Oz asked Chopra about “the mind’s role in healing the body.”

Chopra said: “One of the fundamental questions in science is called ‘the hard problem of consciousness’: How do we experience thoughts, feelings, emotions, insight, intuition, inspiration, creativity, vision, even reverence for God?” 

The question, he continued, is “how does the brain do that? Is the mind doing the brain or the brain doing the mind? And right now, the conversation seems to be neither is doing each other.”

“Consciousness is more fundamental. We experience it subjectively as the mind and we experience it objectively as the body and the brain, but the brain is part of the body,” he said.

This “consciousness,” he suggested, is “what spiritual traditions call the soul and cognitive scientists call the conscious agent.”

Oz asked Chopra “what gives you this essence, that soul? Where does that come from in your cosmology?”

Chopra said that “right now cognitive scientists, those who believe in this framework, say that that soul, or that conscious agent, is an aspect of a universal consciousness which religions might call God.”

“It doesn’t matter what you call it… there’s an underlying field of awareness, of consciousness, which modulates itself and differentiates itself into conscious agents which we call souls.”

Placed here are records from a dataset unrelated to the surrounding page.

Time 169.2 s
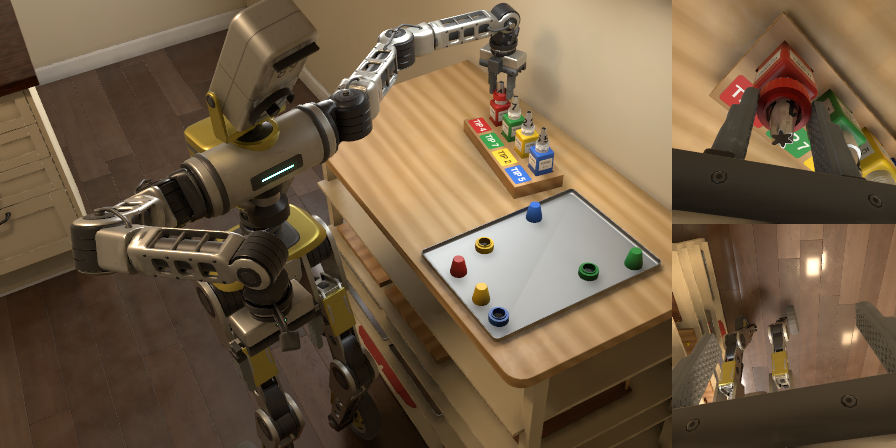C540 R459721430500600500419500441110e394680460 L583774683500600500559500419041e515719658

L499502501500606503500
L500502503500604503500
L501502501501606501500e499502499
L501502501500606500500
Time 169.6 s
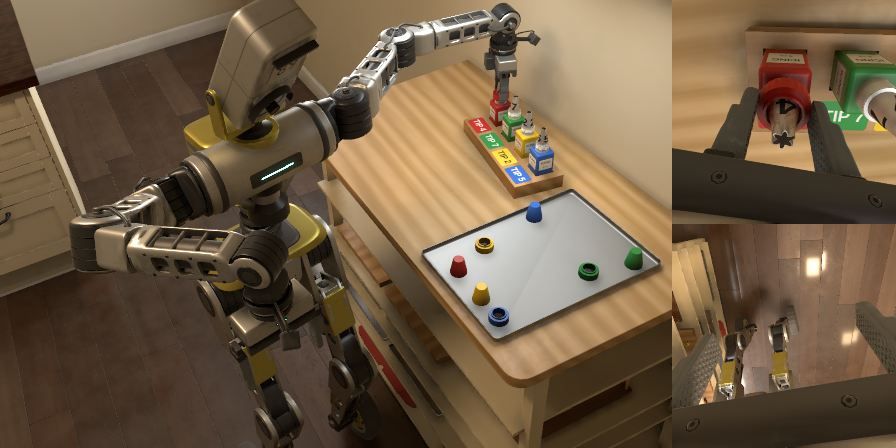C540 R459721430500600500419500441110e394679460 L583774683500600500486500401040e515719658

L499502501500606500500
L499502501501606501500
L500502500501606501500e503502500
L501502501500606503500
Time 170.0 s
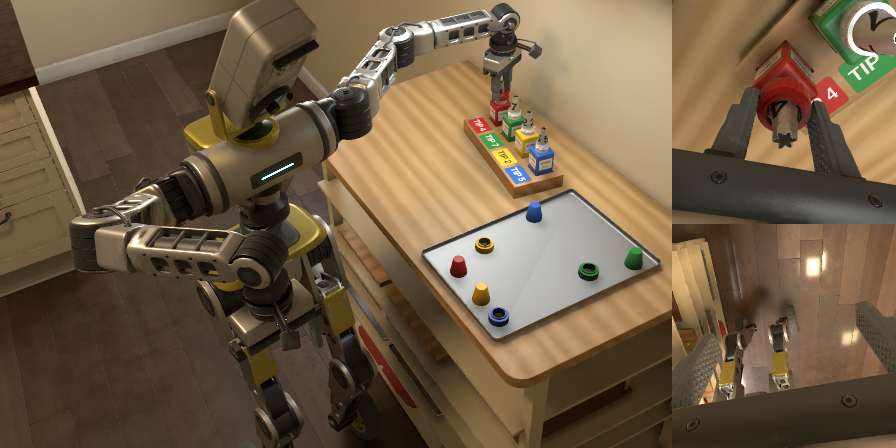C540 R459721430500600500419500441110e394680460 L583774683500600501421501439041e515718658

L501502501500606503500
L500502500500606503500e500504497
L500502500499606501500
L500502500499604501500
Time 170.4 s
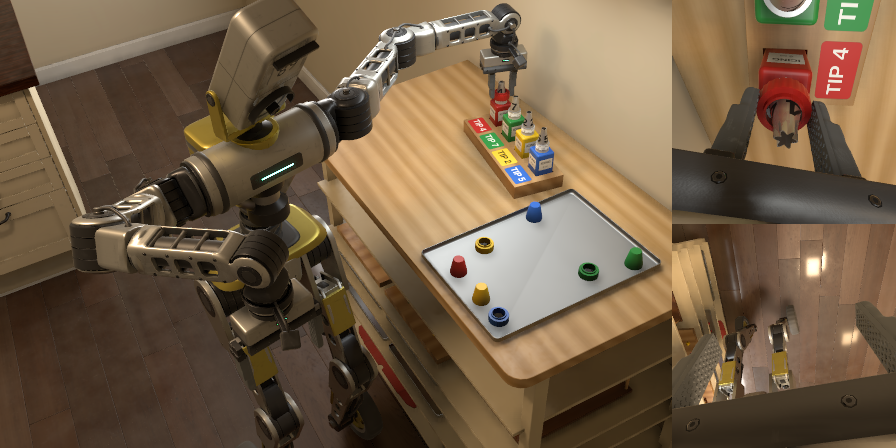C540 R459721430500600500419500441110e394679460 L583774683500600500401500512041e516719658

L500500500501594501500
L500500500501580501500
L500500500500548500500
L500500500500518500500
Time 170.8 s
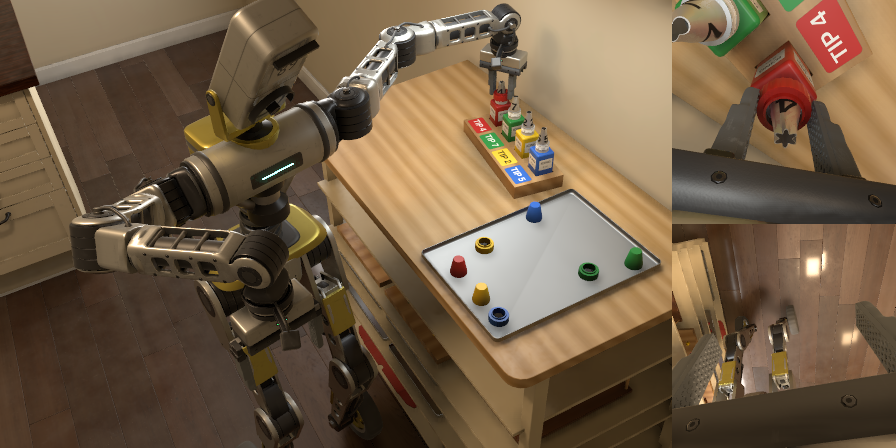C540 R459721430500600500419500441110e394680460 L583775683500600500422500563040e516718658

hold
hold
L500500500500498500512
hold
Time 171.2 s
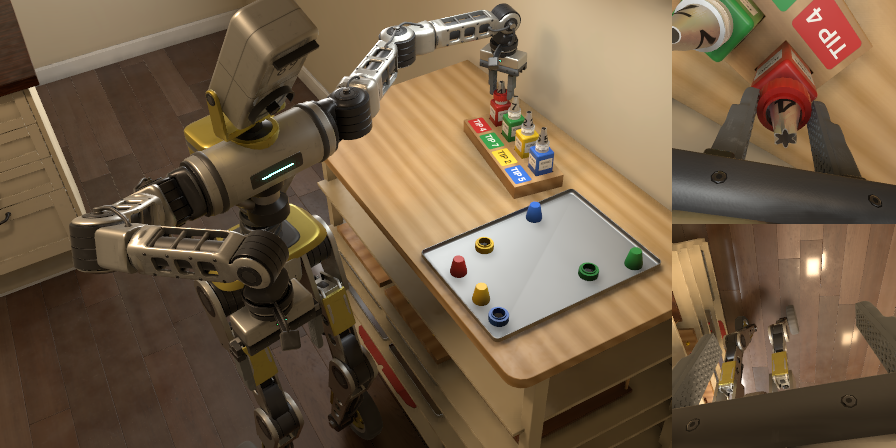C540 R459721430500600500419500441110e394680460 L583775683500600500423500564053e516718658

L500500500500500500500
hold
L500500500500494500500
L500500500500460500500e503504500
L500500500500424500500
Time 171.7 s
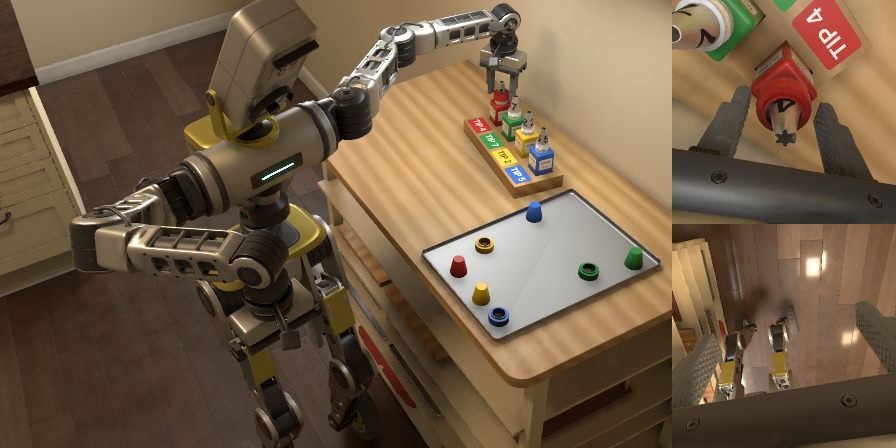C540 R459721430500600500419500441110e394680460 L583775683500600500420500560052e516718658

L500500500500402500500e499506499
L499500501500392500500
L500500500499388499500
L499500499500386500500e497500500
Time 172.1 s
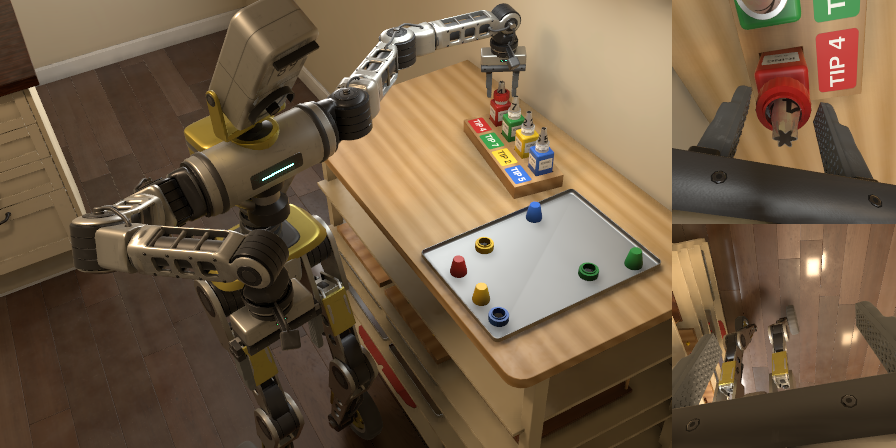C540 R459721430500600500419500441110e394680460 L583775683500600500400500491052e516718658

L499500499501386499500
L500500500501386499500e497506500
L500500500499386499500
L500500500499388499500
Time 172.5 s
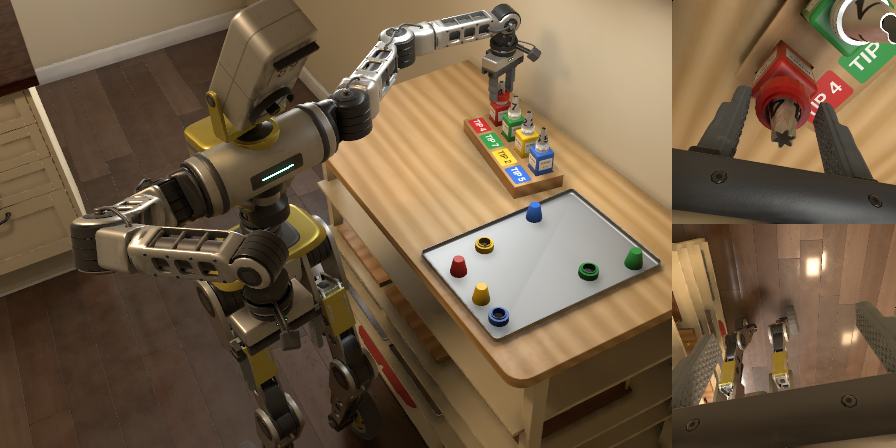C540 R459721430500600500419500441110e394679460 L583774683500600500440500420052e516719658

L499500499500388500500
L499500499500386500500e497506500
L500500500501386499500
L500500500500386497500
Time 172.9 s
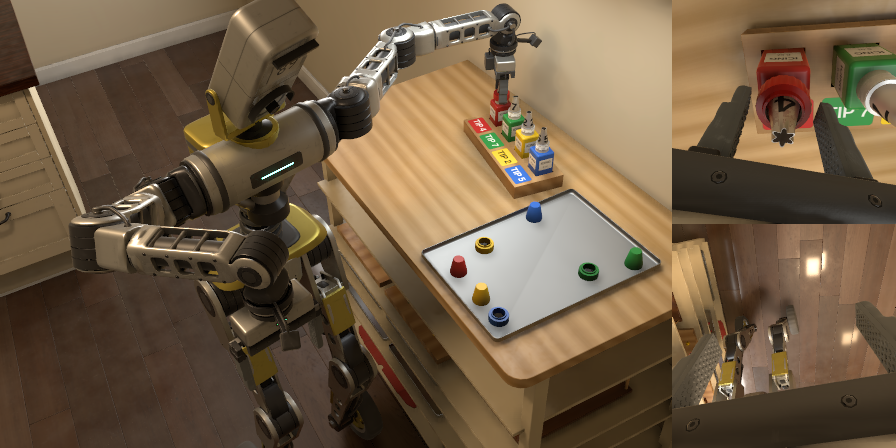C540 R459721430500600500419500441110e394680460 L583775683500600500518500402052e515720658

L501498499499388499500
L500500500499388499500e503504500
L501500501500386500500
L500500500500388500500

The Vatican health conference also features the CEOs of large pharmaceutical companies, including Moderna and Pfizer, along with celebrities active in medical philanthropy, global health advocates, policymakers, physicians, and religious leaders.

The conference’s website lists more than 100 speakers, including Kerry Kennedy, Cindy Crawford, John Sculley, Brandon Marshall, Joe Perry of the rock band Aerosmith, and Msgr. Dario Edoardo Viganò, prefect emeritus of the Vatican Secretariat for Communications.